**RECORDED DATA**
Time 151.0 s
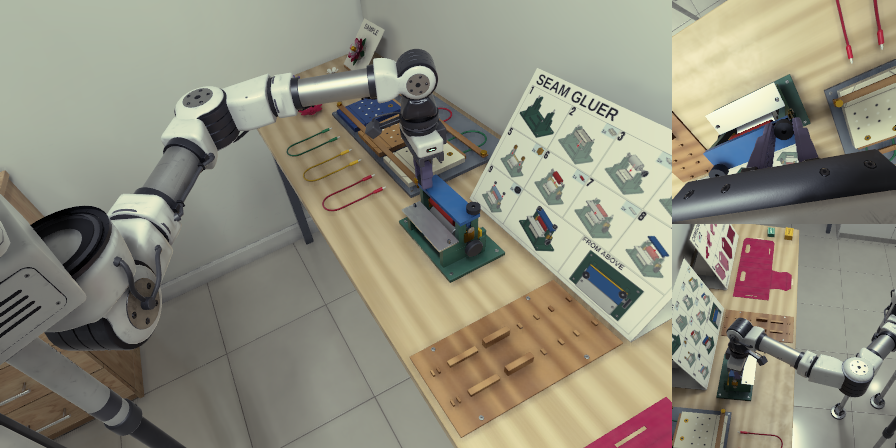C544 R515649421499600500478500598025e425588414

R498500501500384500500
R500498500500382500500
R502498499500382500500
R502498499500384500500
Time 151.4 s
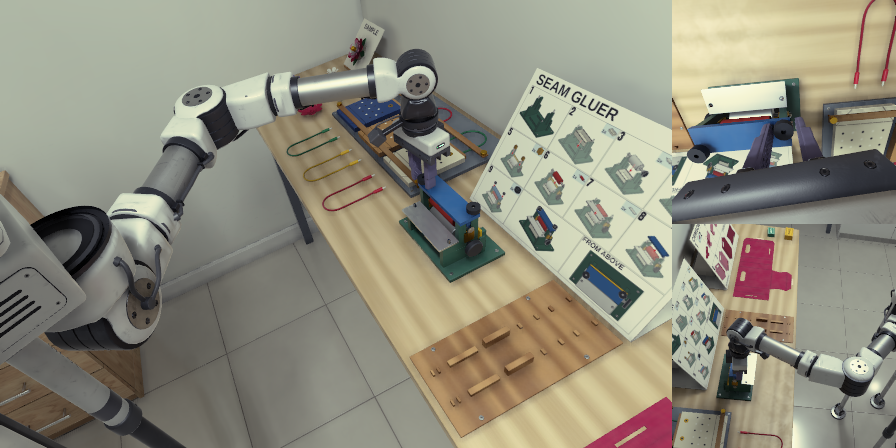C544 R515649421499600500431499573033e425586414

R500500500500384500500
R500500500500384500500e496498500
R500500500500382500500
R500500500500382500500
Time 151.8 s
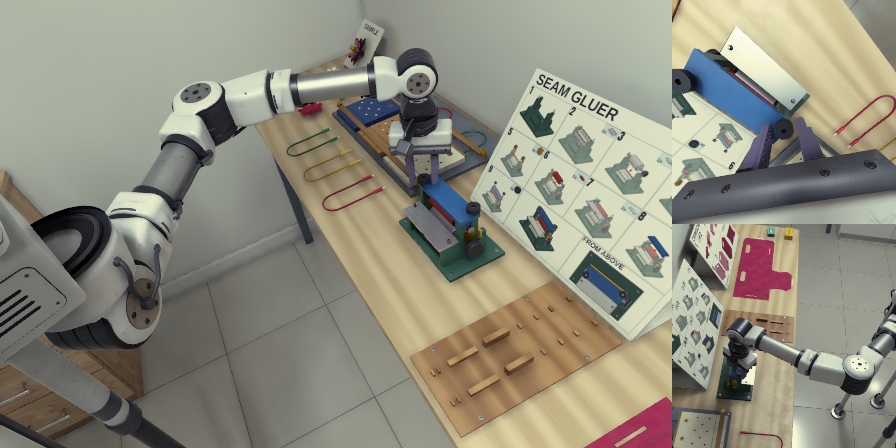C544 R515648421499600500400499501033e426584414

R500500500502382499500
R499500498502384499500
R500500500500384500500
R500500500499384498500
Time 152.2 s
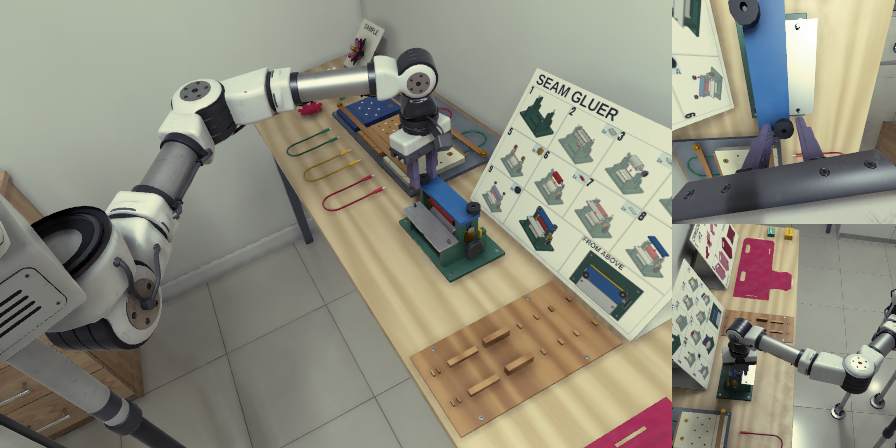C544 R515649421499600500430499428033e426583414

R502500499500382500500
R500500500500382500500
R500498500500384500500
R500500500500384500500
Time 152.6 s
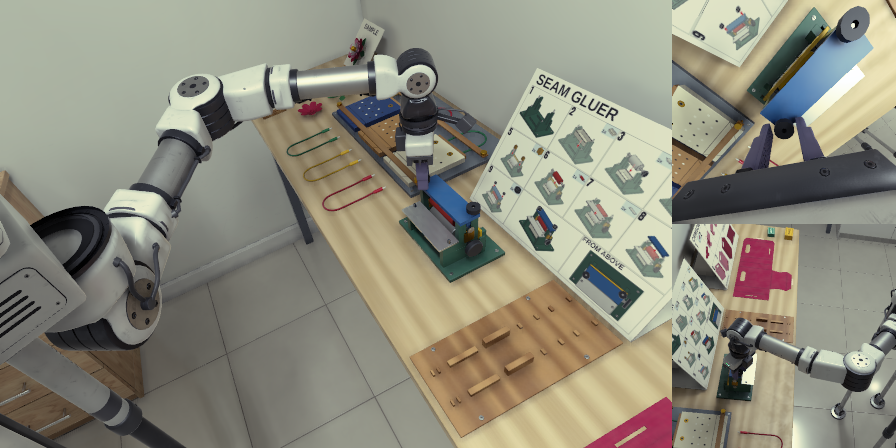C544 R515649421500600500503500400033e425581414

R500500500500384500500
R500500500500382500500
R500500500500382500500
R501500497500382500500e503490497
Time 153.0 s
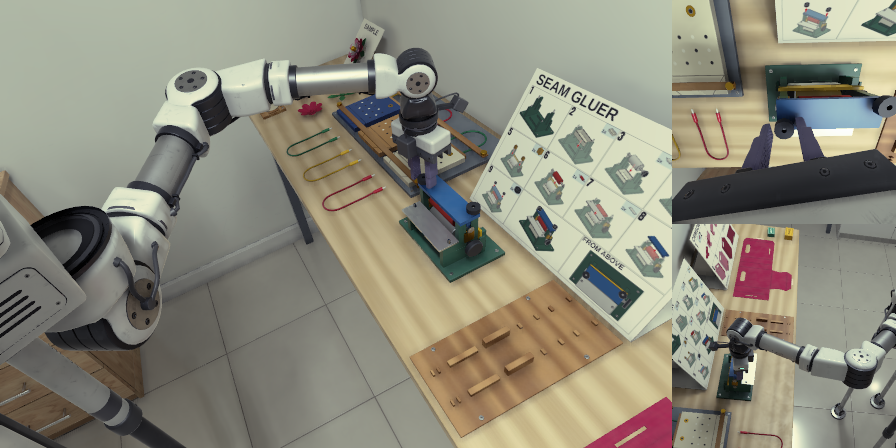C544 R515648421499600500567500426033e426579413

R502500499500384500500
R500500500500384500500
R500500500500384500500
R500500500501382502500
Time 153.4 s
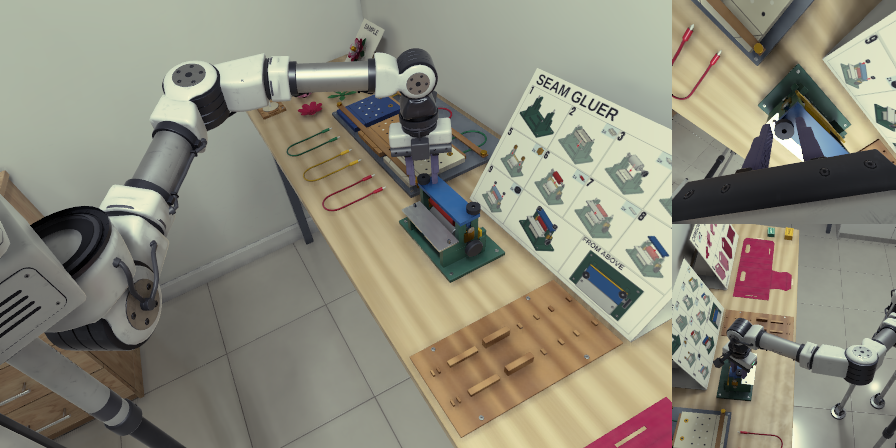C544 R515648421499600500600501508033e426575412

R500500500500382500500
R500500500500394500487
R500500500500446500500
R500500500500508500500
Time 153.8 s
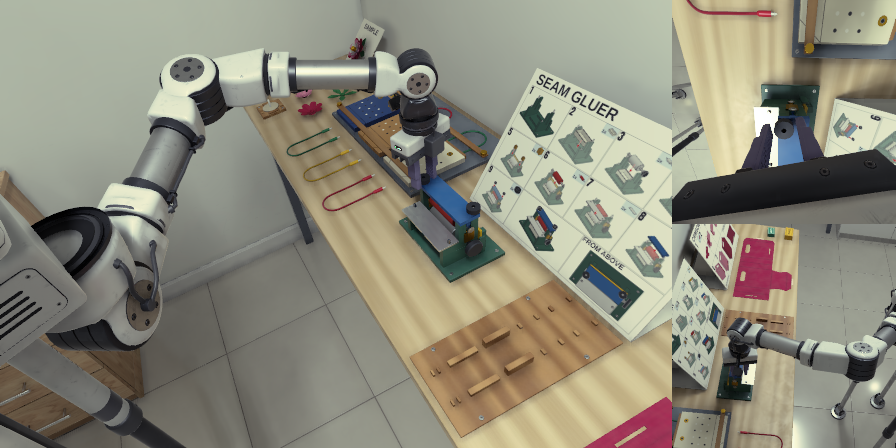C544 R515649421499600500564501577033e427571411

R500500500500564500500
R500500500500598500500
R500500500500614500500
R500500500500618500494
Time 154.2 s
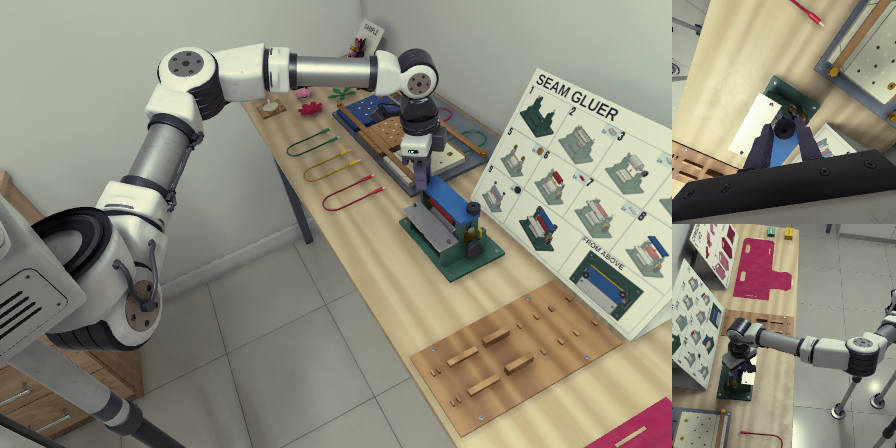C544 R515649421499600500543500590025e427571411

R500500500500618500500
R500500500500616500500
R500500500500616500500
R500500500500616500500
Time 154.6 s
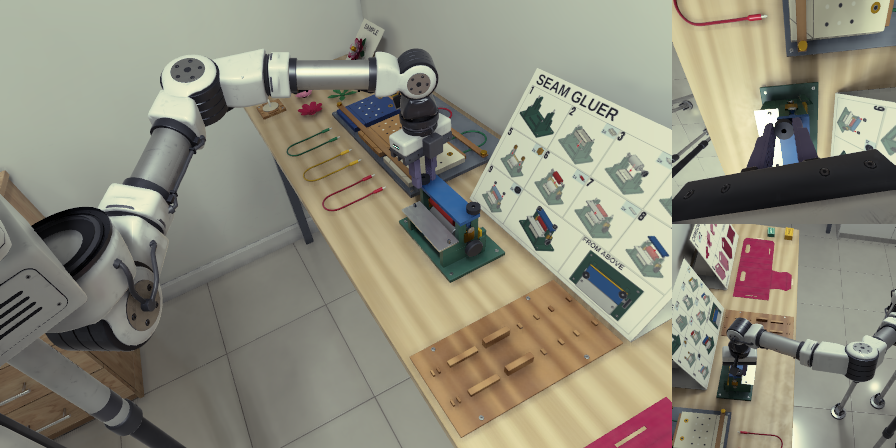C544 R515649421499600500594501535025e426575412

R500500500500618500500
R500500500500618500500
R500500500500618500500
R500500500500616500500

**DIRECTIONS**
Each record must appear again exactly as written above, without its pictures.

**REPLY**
Time 151.0 s
C544 R515649421499600500478500598025e425588414

R498500501500384500500
R500498500500382500500
R502498499500382500500
R502498499500384500500
Time 151.4 s
C544 R515649421499600500431499573033e425586414

R500500500500384500500
R500500500500384500500e496498500
R500500500500382500500
R500500500500382500500
Time 151.8 s
C544 R515648421499600500400499501033e426584414

R500500500502382499500
R499500498502384499500
R500500500500384500500
R500500500499384498500
Time 152.2 s
C544 R515649421499600500430499428033e426583414

R502500499500382500500
R500500500500382500500
R500498500500384500500
R500500500500384500500
Time 152.6 s
C544 R515649421500600500503500400033e425581414

R500500500500384500500
R500500500500382500500
R500500500500382500500
R501500497500382500500e503490497
Time 153.0 s
C544 R515648421499600500567500426033e426579413

R502500499500384500500
R500500500500384500500
R500500500500384500500
R500500500501382502500
Time 153.4 s
C544 R515648421499600500600501508033e426575412

R500500500500382500500
R500500500500394500487
R500500500500446500500
R500500500500508500500
Time 153.8 s
C544 R515649421499600500564501577033e427571411

R500500500500564500500
R500500500500598500500
R500500500500614500500
R500500500500618500494
Time 154.2 s
C544 R515649421499600500543500590025e427571411

R500500500500618500500
R500500500500616500500
R500500500500616500500
R500500500500616500500
Time 154.6 s
C544 R515649421499600500594501535025e426575412

R500500500500618500500
R500500500500618500500
R500500500500618500500
R500500500500616500500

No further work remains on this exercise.